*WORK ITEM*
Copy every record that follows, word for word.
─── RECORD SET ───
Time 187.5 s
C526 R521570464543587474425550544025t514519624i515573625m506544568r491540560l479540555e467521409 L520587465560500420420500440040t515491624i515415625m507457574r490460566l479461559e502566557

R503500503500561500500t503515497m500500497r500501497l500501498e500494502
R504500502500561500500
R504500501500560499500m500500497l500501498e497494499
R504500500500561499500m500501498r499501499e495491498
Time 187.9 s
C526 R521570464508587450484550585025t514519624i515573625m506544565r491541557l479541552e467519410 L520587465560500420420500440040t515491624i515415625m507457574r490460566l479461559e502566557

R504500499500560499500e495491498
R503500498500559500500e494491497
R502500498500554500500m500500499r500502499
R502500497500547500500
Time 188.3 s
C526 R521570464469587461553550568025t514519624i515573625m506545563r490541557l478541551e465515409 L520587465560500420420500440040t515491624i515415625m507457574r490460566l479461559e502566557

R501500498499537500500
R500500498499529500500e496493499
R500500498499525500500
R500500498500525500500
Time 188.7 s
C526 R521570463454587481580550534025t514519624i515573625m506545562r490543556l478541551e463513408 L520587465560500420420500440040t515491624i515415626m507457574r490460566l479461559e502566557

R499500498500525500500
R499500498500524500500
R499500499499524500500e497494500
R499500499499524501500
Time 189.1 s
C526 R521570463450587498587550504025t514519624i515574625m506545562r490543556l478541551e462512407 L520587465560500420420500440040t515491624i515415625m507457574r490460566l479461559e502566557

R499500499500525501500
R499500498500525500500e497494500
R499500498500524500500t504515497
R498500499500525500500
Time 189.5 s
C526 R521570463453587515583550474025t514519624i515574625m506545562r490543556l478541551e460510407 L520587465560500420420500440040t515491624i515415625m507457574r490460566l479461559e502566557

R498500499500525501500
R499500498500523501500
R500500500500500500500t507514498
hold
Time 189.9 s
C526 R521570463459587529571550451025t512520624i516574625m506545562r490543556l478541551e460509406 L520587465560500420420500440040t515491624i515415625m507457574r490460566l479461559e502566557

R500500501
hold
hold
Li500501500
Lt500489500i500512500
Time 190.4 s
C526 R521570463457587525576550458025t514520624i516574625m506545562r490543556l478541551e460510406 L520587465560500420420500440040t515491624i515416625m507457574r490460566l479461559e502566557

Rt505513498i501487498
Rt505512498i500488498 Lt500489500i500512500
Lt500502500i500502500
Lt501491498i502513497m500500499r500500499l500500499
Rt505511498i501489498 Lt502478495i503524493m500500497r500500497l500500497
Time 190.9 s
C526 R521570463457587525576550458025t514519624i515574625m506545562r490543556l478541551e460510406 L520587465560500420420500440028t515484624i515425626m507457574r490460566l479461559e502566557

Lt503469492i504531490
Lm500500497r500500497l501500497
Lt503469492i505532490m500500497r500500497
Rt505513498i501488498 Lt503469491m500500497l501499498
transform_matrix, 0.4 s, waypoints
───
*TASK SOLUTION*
Time 187.5 s
C526 R521570464543587474425550544025t514519624i515573625m506544568r491540560l479540555e467521409 L520587465560500420420500440040t515491624i515415625m507457574r490460566l479461559e502566557

R503500503500561500500t503515497m500500497r500501497l500501498e500494502
R504500502500561500500
R504500501500560499500m500500497l500501498e497494499
R504500500500561499500m500501498r499501499e495491498
Time 187.9 s
C526 R521570464508587450484550585025t514519624i515573625m506544565r491541557l479541552e467519410 L520587465560500420420500440040t515491624i515415625m507457574r490460566l479461559e502566557

R504500499500560499500e495491498
R503500498500559500500e494491497
R502500498500554500500m500500499r500502499
R502500497500547500500
Time 188.3 s
C526 R521570464469587461553550568025t514519624i515573625m506545563r490541557l478541551e465515409 L520587465560500420420500440040t515491624i515415625m507457574r490460566l479461559e502566557

R501500498499537500500
R500500498499529500500e496493499
R500500498499525500500
R500500498500525500500
Time 188.7 s
C526 R521570463454587481580550534025t514519624i515573625m506545562r490543556l478541551e463513408 L520587465560500420420500440040t515491624i515415626m507457574r490460566l479461559e502566557

R499500498500525500500
R499500498500524500500
R499500499499524500500e497494500
R499500499499524501500
Time 189.1 s
C526 R521570463450587498587550504025t514519624i515574625m506545562r490543556l478541551e462512407 L520587465560500420420500440040t515491624i515415625m507457574r490460566l479461559e502566557

R499500499500525501500
R499500498500525500500e497494500
R499500498500524500500t504515497
R498500499500525500500
Time 189.5 s
C526 R521570463453587515583550474025t514519624i515574625m506545562r490543556l478541551e460510407 L520587465560500420420500440040t515491624i515415625m507457574r490460566l479461559e502566557

R498500499500525501500
R499500498500523501500
R500500500500500500500t507514498
hold
Time 189.9 s
C526 R521570463459587529571550451025t512520624i516574625m506545562r490543556l478541551e460509406 L520587465560500420420500440040t515491624i515415625m507457574r490460566l479461559e502566557

R500500501
hold
hold
Li500501500
Lt500489500i500512500
Time 190.4 s
C526 R521570463457587525576550458025t514520624i516574625m506545562r490543556l478541551e460510406 L520587465560500420420500440040t515491624i515416625m507457574r490460566l479461559e502566557

Rt505513498i501487498
Rt505512498i500488498 Lt500489500i500512500
Lt500502500i500502500
Lt501491498i502513497m500500499r500500499l500500499
Rt505511498i501489498 Lt502478495i503524493m500500497r500500497l500500497
Time 190.9 s
C526 R521570463457587525576550458025t514519624i515574625m506545562r490543556l478541551e460510406 L520587465560500420420500440028t515484624i515425626m507457574r490460566l479461559e502566557

Lt503469492i504531490
Lm500500497r500500497l501500497
Lt503469492i505532490m500500497r500500497
Rt505513498i501488498 Lt503469491m500500497l501499498
transform_matrix, 0.4 s, waypoints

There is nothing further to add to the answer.